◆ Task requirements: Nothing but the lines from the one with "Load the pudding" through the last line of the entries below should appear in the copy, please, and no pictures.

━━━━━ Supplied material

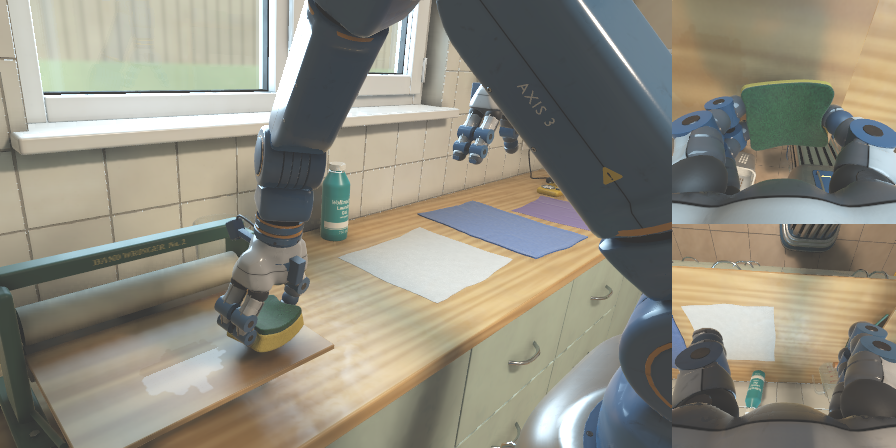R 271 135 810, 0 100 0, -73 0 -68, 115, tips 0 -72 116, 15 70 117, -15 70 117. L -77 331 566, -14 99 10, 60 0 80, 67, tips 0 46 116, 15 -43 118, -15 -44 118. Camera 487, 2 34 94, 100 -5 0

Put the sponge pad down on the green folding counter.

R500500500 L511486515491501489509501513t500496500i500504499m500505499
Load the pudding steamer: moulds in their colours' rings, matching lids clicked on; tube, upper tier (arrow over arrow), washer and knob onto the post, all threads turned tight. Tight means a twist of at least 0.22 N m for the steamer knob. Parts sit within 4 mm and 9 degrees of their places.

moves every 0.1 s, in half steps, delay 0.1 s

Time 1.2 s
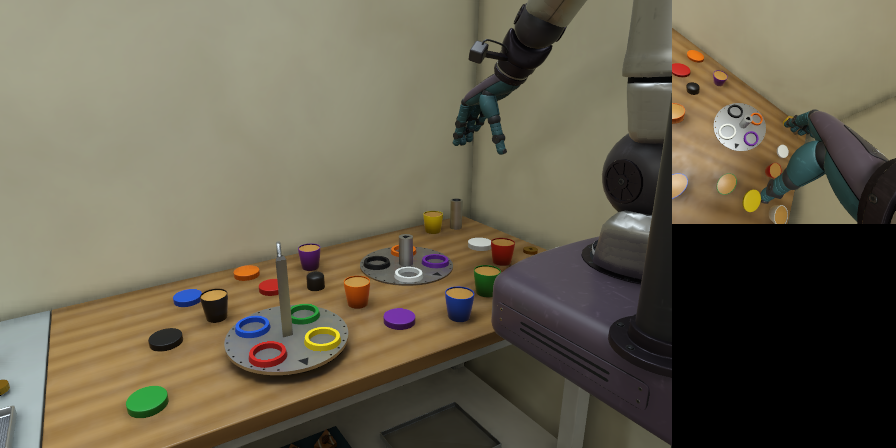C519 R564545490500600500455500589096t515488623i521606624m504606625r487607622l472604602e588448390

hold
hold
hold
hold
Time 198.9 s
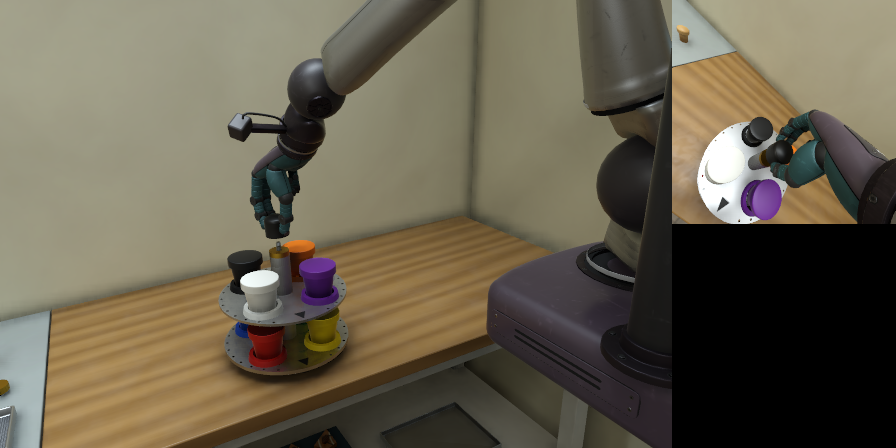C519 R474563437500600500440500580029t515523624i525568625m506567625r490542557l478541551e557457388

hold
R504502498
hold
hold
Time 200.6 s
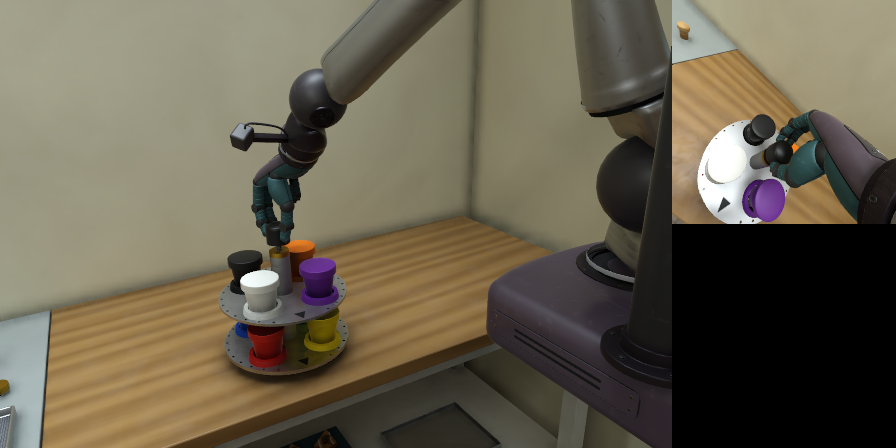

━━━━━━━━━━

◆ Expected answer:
Load the pudding steamer: moulds in their colours' rings, matching lids clicked on; tube, upper tier (arrow over arrow), washer and knob onto the post, all threads turned tight. Tight means a twist of at least 0.22 N m for the steamer knob. Parts sit within 4 mm and 9 degrees of their places.

moves every 0.1 s, in half steps, delay 0.1 s

Time 1.2 s
C519 R564545490500600500455500589096t515488623i521606624m504606625r487607622l472604602e588448390

hold
hold
hold
hold
Time 198.9 s
C519 R474563437500600500440500580029t515523624i525568625m506567625r490542557l478541551e557457388

hold
R504502498
hold
hold
Time 200.6 s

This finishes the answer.